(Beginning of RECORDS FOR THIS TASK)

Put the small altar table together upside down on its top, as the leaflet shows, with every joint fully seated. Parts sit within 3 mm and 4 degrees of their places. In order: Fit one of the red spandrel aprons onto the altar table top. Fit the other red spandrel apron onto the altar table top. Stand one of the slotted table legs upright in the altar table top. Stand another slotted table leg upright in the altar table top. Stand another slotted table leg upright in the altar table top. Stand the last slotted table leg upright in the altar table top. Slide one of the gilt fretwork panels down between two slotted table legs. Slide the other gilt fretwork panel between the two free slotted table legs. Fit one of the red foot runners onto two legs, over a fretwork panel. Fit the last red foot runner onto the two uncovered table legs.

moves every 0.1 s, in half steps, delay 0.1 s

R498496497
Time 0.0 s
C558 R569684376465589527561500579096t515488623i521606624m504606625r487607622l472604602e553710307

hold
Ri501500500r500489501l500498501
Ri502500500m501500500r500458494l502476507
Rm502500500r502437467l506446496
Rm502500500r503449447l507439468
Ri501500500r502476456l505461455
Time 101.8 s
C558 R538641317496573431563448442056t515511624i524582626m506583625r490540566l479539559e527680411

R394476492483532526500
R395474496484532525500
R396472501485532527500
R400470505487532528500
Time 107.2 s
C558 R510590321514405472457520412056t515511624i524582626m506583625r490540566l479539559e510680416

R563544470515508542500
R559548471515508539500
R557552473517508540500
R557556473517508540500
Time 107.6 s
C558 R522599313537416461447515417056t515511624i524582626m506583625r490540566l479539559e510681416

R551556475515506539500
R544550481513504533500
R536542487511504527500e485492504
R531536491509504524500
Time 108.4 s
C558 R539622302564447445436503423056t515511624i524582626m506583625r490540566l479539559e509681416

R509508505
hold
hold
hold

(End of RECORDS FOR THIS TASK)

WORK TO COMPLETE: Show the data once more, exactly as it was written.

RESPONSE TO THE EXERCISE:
Put the small altar table together upside down on its top, as the leaflet shows, with every joint fully seated. Parts sit within 3 mm and 4 degrees of their places. In order: Fit one of the red spandrel aprons onto the altar table top. Fit the other red spandrel apron onto the altar table top. Stand one of the slotted table legs upright in the altar table top. Stand another slotted table leg upright in the altar table top. Stand another slotted table leg upright in the altar table top. Stand the last slotted table leg upright in the altar table top. Slide one of the gilt fretwork panels down between two slotted table legs. Slide the other gilt fretwork panel between the two free slotted table legs. Fit one of the red foot runners onto two legs, over a fretwork panel. Fit the last red foot runner onto the two uncovered table legs.

moves every 0.1 s, in half steps, delay 0.1 s

R498496497
Time 0.0 s
C558 R569684376465589527561500579096t515488623i521606624m504606625r487607622l472604602e553710307

hold
Ri501500500r500489501l500498501
Ri502500500m501500500r500458494l502476507
Rm502500500r502437467l506446496
Rm502500500r503449447l507439468
Ri501500500r502476456l505461455
Time 101.8 s
C558 R538641317496573431563448442056t515511624i524582626m506583625r490540566l479539559e527680411

R394476492483532526500
R395474496484532525500
R396472501485532527500
R400470505487532528500
Time 107.2 s
C558 R510590321514405472457520412056t515511624i524582626m506583625r490540566l479539559e510680416

R563544470515508542500
R559548471515508539500
R557552473517508540500
R557556473517508540500
Time 107.6 s
C558 R522599313537416461447515417056t515511624i524582626m506583625r490540566l479539559e510681416

R551556475515506539500
R544550481513504533500
R536542487511504527500e485492504
R531536491509504524500
Time 108.4 s
C558 R539622302564447445436503423056t515511624i524582626m506583625r490540566l479539559e509681416

R509508505
hold
hold
hold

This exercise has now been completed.